Fr. L. : Ceux qui viennent sont dans une démarche d’accueil et d’hospitalité mutuels. Un esprit d’écoute et de délicatesse est au cœur de leur foi respective. Ils ne viennent pas à Taizé pour un dialogue théologique théorique mais pour un partage de vie, pour s’inviter mutuellement à leurs prières. On met ainsi une salle à disposition des musulmans, et ceux qui le veulent peuvent les rejoindre. C’est cela qui est touchant : ils ouvrent leurs prières aux autres et sont très fiers si l’on vient avec eux.
Que leur apportent ces rencontres ?
Fr. L. : Les jeunes musulmans sont très intéressés de voir de jeunes chrétiens qui se retrouvent trois fois par jour dans une église pour prier. Ils n’ont pas l’impression qu’il y ait beaucoup de jeunes en Europe qui donnent du temps pour la prière.
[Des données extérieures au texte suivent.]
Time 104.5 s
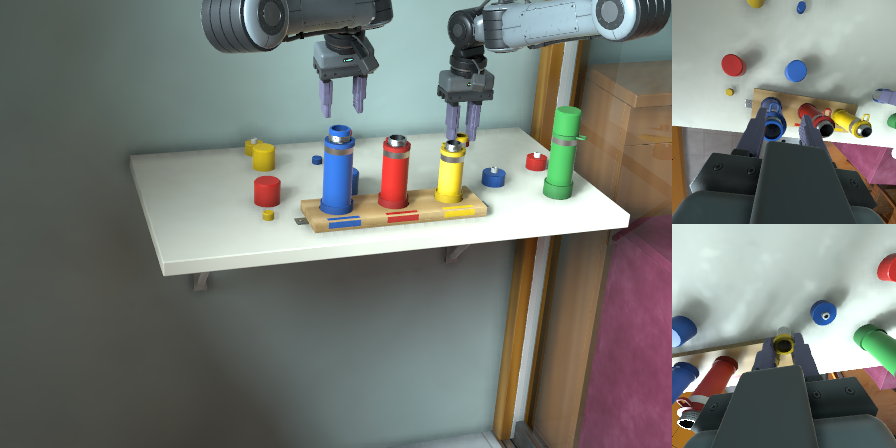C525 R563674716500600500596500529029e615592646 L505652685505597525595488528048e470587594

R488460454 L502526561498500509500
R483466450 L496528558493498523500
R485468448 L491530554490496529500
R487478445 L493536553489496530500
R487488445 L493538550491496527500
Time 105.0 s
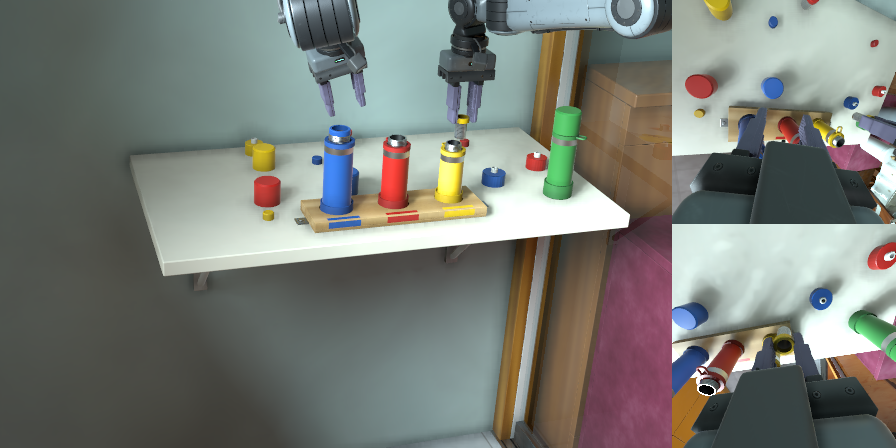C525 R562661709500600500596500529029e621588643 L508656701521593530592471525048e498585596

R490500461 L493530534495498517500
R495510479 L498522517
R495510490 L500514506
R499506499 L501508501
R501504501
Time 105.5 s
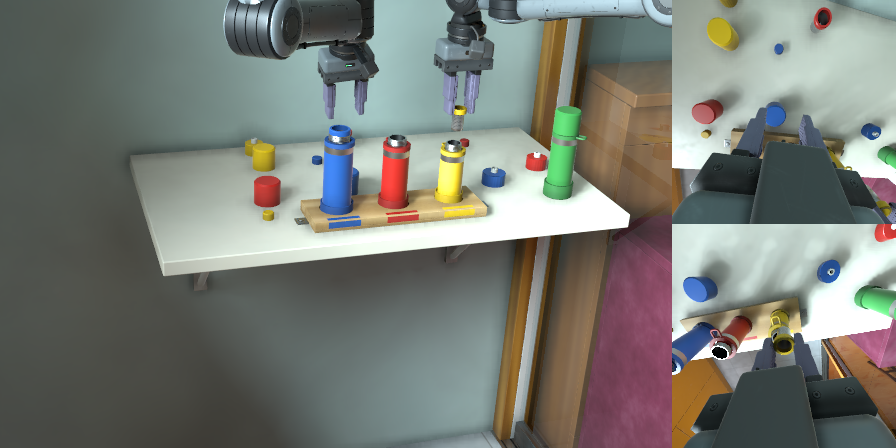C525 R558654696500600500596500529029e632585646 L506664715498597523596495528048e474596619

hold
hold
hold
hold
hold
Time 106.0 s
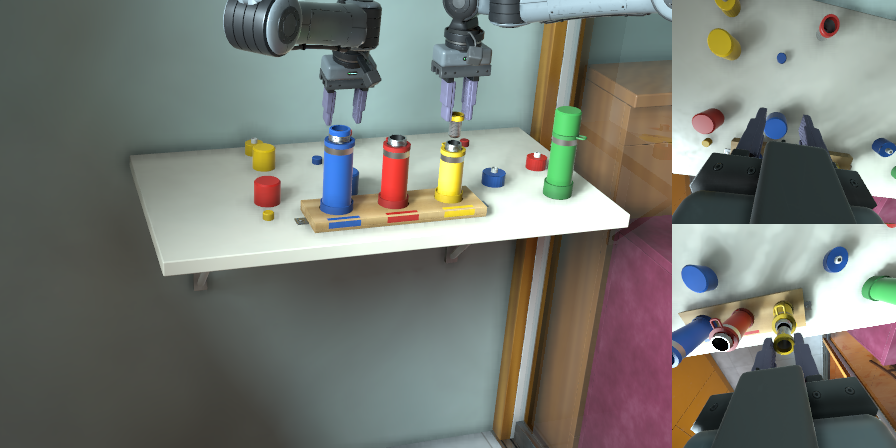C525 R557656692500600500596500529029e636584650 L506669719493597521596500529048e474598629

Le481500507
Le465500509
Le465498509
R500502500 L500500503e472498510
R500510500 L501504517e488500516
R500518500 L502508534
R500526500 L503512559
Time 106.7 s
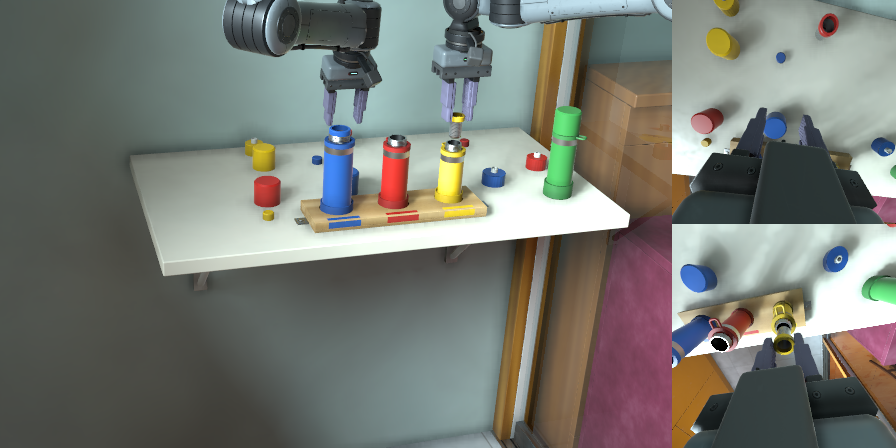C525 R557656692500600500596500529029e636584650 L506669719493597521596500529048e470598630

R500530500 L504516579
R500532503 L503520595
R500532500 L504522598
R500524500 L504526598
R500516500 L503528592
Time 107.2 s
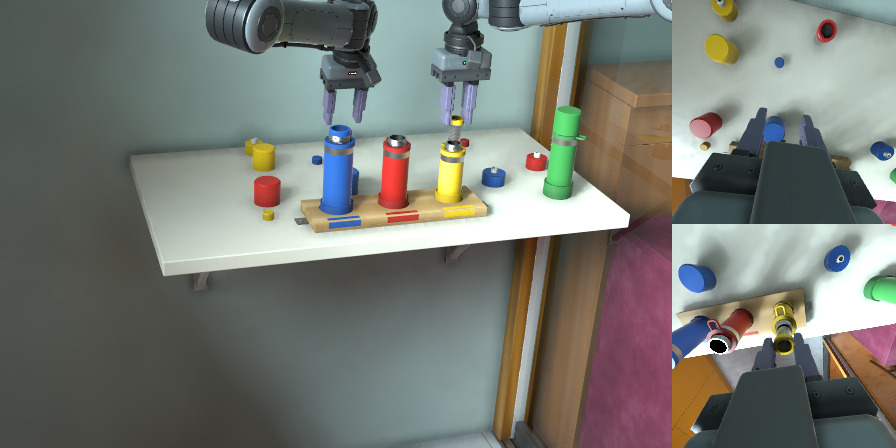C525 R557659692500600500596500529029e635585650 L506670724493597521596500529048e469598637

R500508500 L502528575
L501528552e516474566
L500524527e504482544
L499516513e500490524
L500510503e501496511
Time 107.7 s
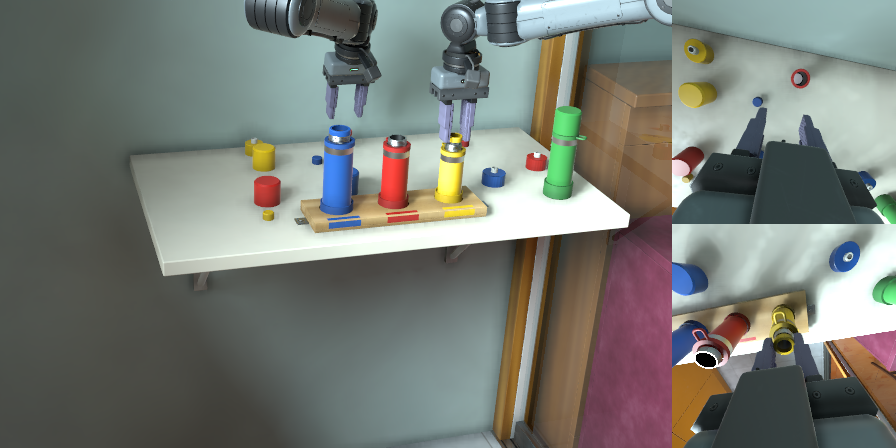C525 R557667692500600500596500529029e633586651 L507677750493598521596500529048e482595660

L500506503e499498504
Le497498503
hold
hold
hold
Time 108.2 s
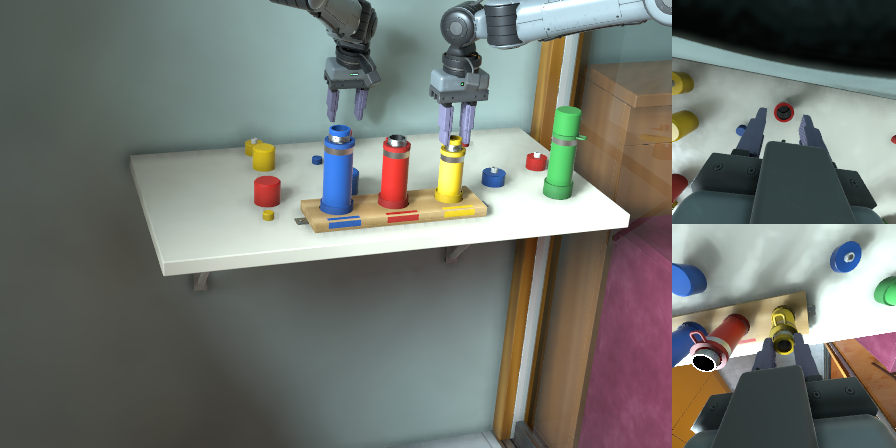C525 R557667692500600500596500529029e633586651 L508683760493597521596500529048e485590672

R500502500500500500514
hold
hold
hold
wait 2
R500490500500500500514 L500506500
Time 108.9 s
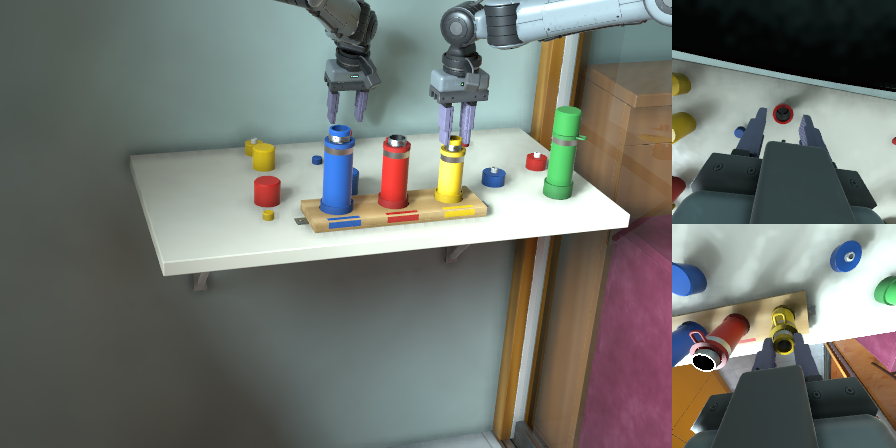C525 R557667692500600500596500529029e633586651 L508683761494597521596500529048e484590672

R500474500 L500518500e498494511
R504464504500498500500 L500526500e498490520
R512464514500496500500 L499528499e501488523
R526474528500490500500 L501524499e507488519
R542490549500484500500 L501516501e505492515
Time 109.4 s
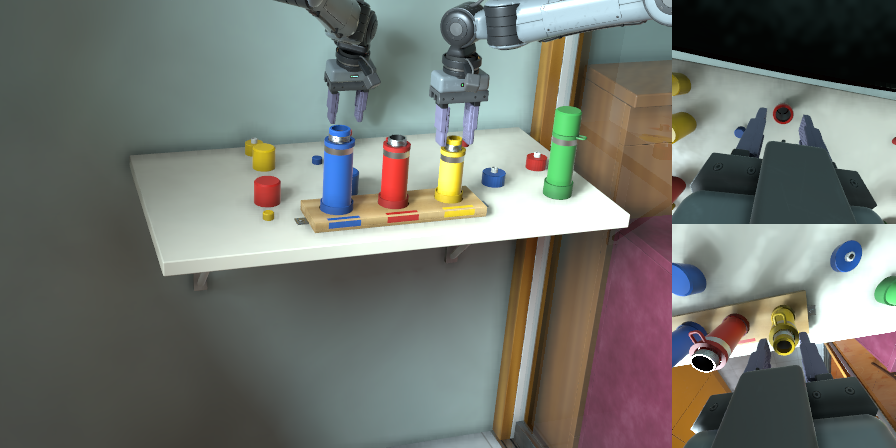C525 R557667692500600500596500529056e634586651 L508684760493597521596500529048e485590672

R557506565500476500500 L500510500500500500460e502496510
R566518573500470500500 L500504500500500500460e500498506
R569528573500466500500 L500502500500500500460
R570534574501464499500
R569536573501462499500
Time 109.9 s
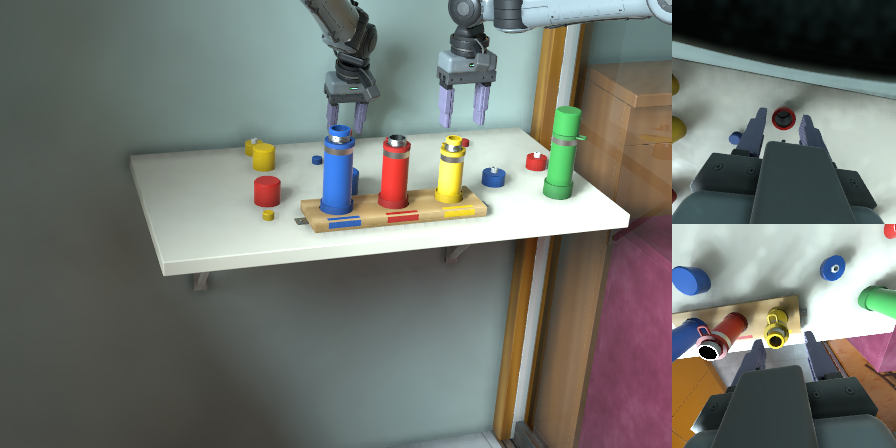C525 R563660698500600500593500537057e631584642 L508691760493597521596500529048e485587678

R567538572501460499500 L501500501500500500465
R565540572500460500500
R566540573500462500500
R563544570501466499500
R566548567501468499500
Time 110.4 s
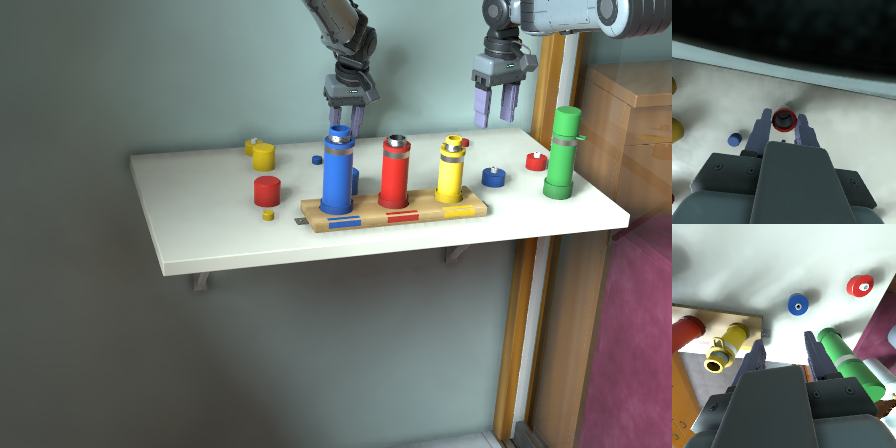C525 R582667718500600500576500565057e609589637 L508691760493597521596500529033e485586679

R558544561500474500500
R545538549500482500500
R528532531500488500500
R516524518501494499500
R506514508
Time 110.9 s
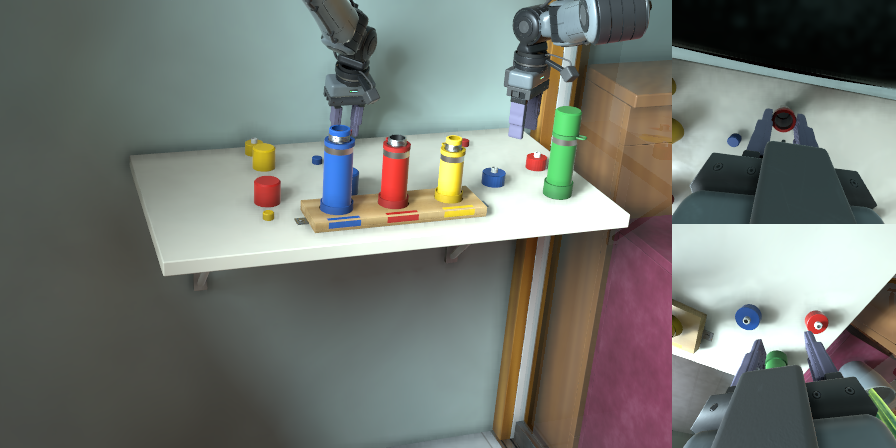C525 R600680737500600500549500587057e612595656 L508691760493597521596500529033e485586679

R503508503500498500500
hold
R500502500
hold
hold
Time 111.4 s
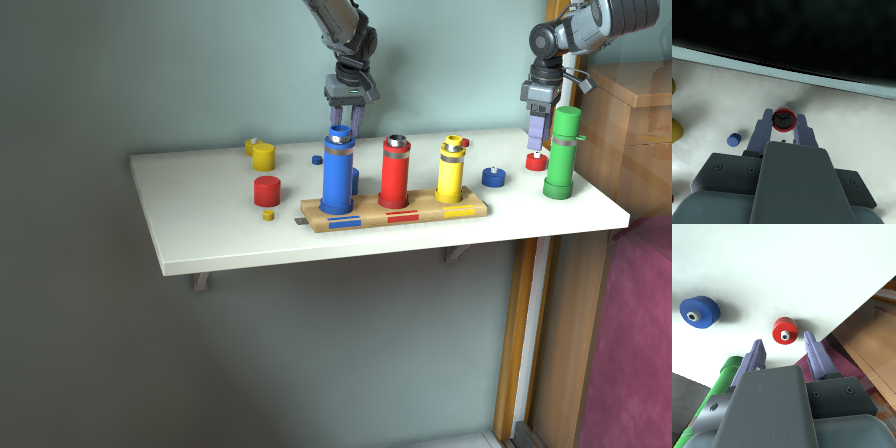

Cela les réjouit de voir ces jeunes qui, comme eux, donnent du temps pour Dieu, à travers le silence, l’écoute d’une parole et le chant.
L’an dernier, les jeunes chrétiens aussi étaient reconnaissants de pouvoir expérimenter et témoigner qu’une fraternité concrète n’est pas une utopie. On est ensemble, on partage le repas, on partage un service, on s’écoute les uns les autres. Cela atteste qu’un chemin de paix et d’amitié est possible. Voir que des musulmans ont leur place dans un lieu comme Taizé chasse toutes les voix qui jouent sur les peurs et les caricatures, ces voix qui voudraient construire des murs.